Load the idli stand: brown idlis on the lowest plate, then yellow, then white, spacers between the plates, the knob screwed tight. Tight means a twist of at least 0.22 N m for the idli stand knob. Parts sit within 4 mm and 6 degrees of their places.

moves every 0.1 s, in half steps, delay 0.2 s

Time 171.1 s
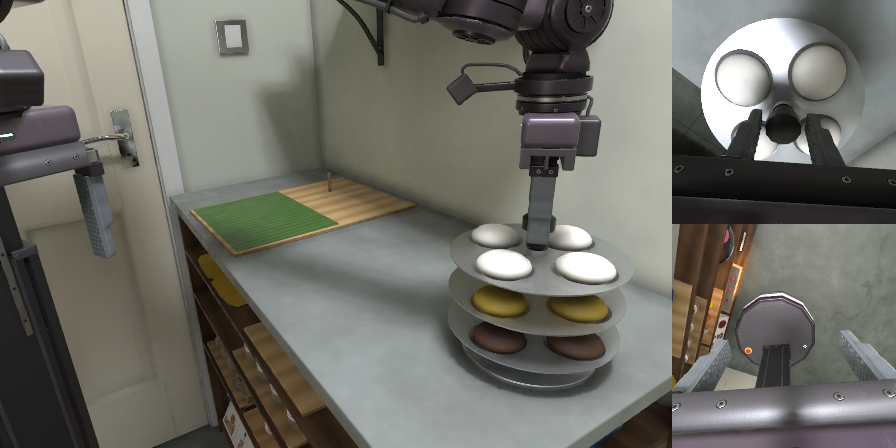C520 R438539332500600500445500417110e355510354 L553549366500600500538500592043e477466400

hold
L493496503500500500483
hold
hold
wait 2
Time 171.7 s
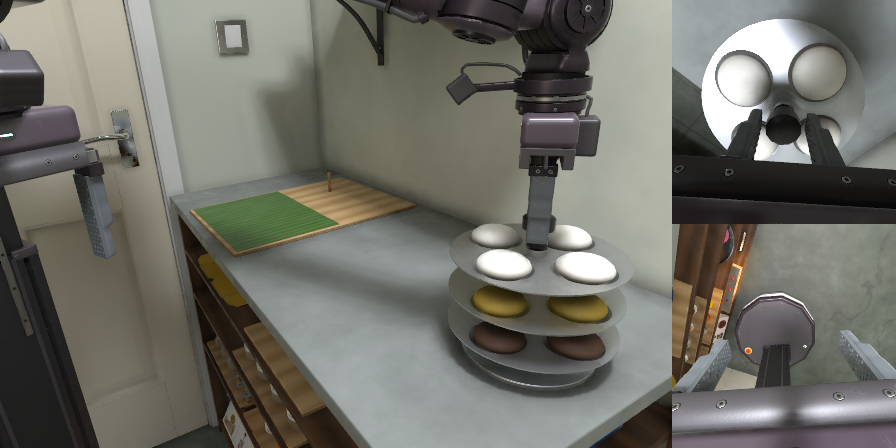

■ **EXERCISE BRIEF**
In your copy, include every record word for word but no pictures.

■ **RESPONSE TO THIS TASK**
Load the idli stand: brown idlis on the lowest plate, then yellow, then white, spacers between the plates, the knob screwed tight. Tight means a twist of at least 0.22 N m for the idli stand knob. Parts sit within 4 mm and 6 degrees of their places.

moves every 0.1 s, in half steps, delay 0.2 s

Time 171.1 s
C520 R438539332500600500445500417110e355510354 L553549366500600500538500592043e477466400

hold
L493496503500500500483
hold
hold
wait 2
Time 171.7 s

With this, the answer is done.